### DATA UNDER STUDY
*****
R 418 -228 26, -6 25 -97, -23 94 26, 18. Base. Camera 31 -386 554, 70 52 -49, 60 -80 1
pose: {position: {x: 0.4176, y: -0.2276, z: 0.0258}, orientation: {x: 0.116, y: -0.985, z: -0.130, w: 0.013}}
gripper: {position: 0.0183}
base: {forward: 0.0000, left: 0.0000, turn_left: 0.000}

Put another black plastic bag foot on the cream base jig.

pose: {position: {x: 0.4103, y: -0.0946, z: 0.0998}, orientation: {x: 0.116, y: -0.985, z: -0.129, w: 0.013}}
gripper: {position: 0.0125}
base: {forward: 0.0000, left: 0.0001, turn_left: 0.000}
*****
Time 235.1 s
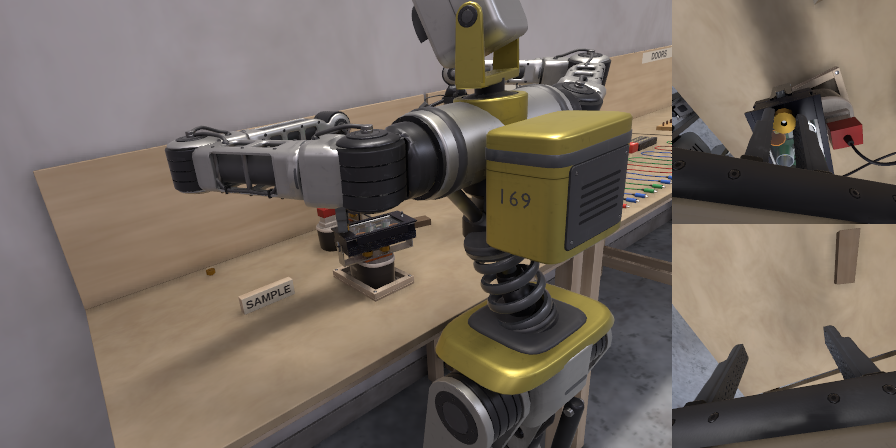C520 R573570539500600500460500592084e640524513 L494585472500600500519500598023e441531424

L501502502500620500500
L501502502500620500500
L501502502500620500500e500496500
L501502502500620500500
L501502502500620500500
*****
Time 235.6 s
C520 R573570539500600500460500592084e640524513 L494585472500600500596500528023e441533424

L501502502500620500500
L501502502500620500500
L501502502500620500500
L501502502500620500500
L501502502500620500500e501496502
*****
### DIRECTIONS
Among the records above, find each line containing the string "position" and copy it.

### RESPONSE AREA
pose: {position: {x: 0.4176, y: -0.2276, z: 0.0258}, orientation: {x: 0.116, y: -0.985, z: -0.130, w: 0.013}}
gripper: {position: 0.0183}
pose: {position: {x: 0.4103, y: -0.0946, z: 0.0998}, orientation: {x: 0.116, y: -0.985, z: -0.129, w: 0.013}}
gripper: {position: 0.0125}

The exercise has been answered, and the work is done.